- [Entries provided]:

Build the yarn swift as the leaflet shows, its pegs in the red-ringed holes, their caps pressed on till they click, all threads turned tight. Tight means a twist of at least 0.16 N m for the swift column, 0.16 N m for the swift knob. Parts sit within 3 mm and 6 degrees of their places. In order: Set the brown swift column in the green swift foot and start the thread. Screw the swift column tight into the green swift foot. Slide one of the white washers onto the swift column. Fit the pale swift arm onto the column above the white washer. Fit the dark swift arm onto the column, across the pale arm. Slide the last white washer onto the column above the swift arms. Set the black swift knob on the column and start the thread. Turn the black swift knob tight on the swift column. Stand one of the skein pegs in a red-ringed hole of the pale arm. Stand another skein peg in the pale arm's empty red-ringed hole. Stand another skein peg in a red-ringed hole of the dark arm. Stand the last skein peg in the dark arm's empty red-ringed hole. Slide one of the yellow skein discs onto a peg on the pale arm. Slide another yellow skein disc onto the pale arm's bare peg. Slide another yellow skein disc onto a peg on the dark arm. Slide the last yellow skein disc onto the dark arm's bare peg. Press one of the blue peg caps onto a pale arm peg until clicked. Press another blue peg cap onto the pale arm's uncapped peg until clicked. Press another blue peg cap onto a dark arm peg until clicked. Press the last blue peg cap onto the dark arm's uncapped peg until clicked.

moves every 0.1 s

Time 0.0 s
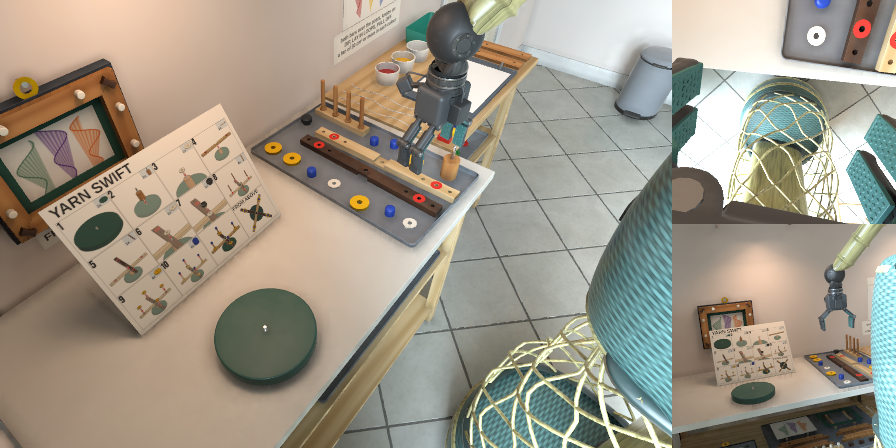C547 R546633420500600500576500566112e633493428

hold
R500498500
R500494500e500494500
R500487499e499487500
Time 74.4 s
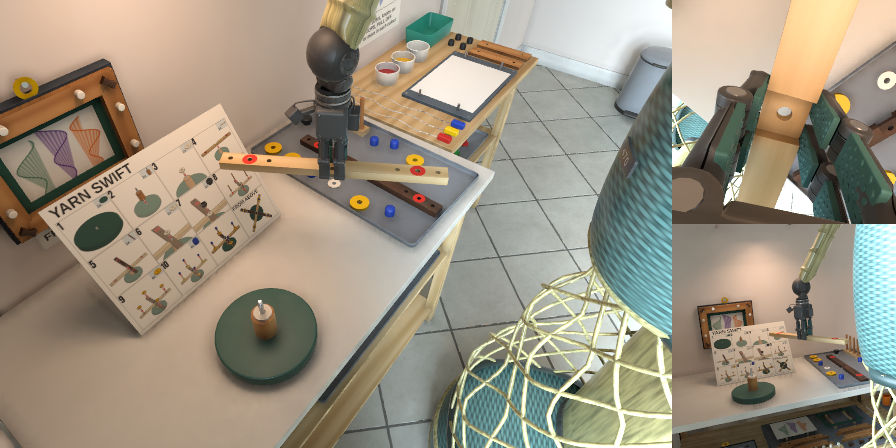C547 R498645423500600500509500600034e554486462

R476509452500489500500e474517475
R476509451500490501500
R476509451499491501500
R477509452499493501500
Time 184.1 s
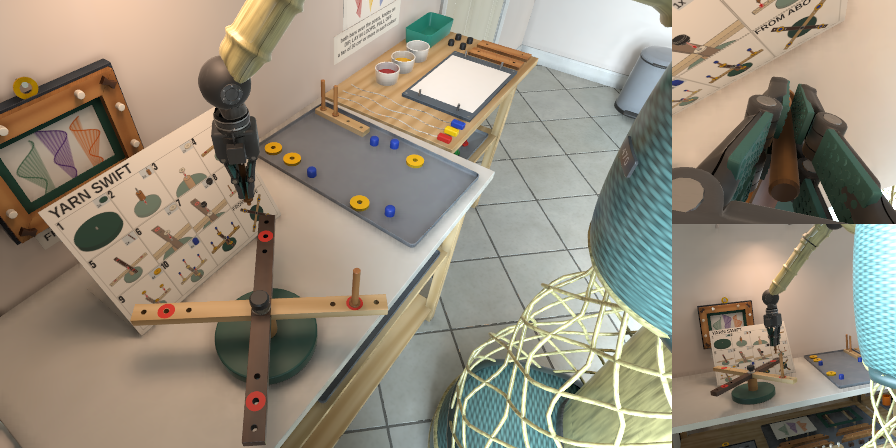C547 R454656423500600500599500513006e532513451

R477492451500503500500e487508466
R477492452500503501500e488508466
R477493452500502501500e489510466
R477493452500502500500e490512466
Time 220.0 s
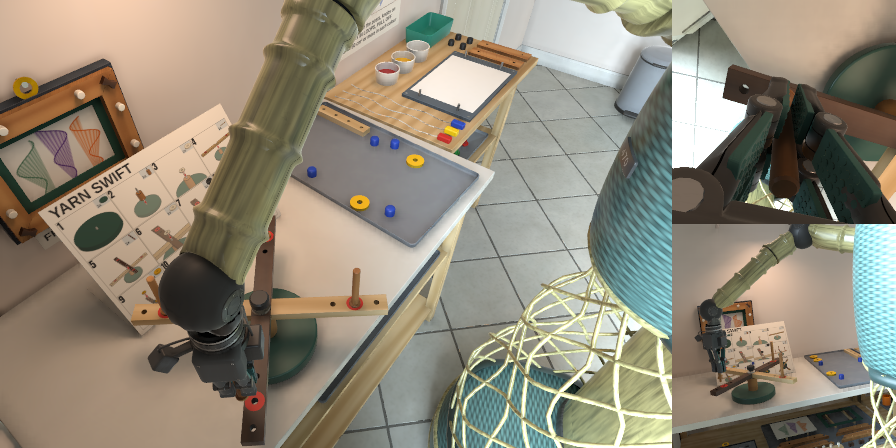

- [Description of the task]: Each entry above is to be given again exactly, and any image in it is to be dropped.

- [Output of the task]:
Build the yarn swift as the leaflet shows, its pegs in the red-ringed holes, their caps pressed on till they click, all threads turned tight. Tight means a twist of at least 0.16 N m for the swift column, 0.16 N m for the swift knob. Parts sit within 3 mm and 6 degrees of their places. In order: Set the brown swift column in the green swift foot and start the thread. Screw the swift column tight into the green swift foot. Slide one of the white washers onto the swift column. Fit the pale swift arm onto the column above the white washer. Fit the dark swift arm onto the column, across the pale arm. Slide the last white washer onto the column above the swift arms. Set the black swift knob on the column and start the thread. Turn the black swift knob tight on the swift column. Stand one of the skein pegs in a red-ringed hole of the pale arm. Stand another skein peg in the pale arm's empty red-ringed hole. Stand another skein peg in a red-ringed hole of the dark arm. Stand the last skein peg in the dark arm's empty red-ringed hole. Slide one of the yellow skein discs onto a peg on the pale arm. Slide another yellow skein disc onto the pale arm's bare peg. Slide another yellow skein disc onto a peg on the dark arm. Slide the last yellow skein disc onto the dark arm's bare peg. Press one of the blue peg caps onto a pale arm peg until clicked. Press another blue peg cap onto the pale arm's uncapped peg until clicked. Press another blue peg cap onto a dark arm peg until clicked. Press the last blue peg cap onto the dark arm's uncapped peg until clicked.

moves every 0.1 s

Time 0.0 s
C547 R546633420500600500576500566112e633493428

hold
R500498500
R500494500e500494500
R500487499e499487500
Time 74.4 s
C547 R498645423500600500509500600034e554486462

R476509452500489500500e474517475
R476509451500490501500
R476509451499491501500
R477509452499493501500
Time 184.1 s
C547 R454656423500600500599500513006e532513451

R477492451500503500500e487508466
R477492452500503501500e488508466
R477493452500502501500e489510466
R477493452500502500500e490512466
Time 220.0 s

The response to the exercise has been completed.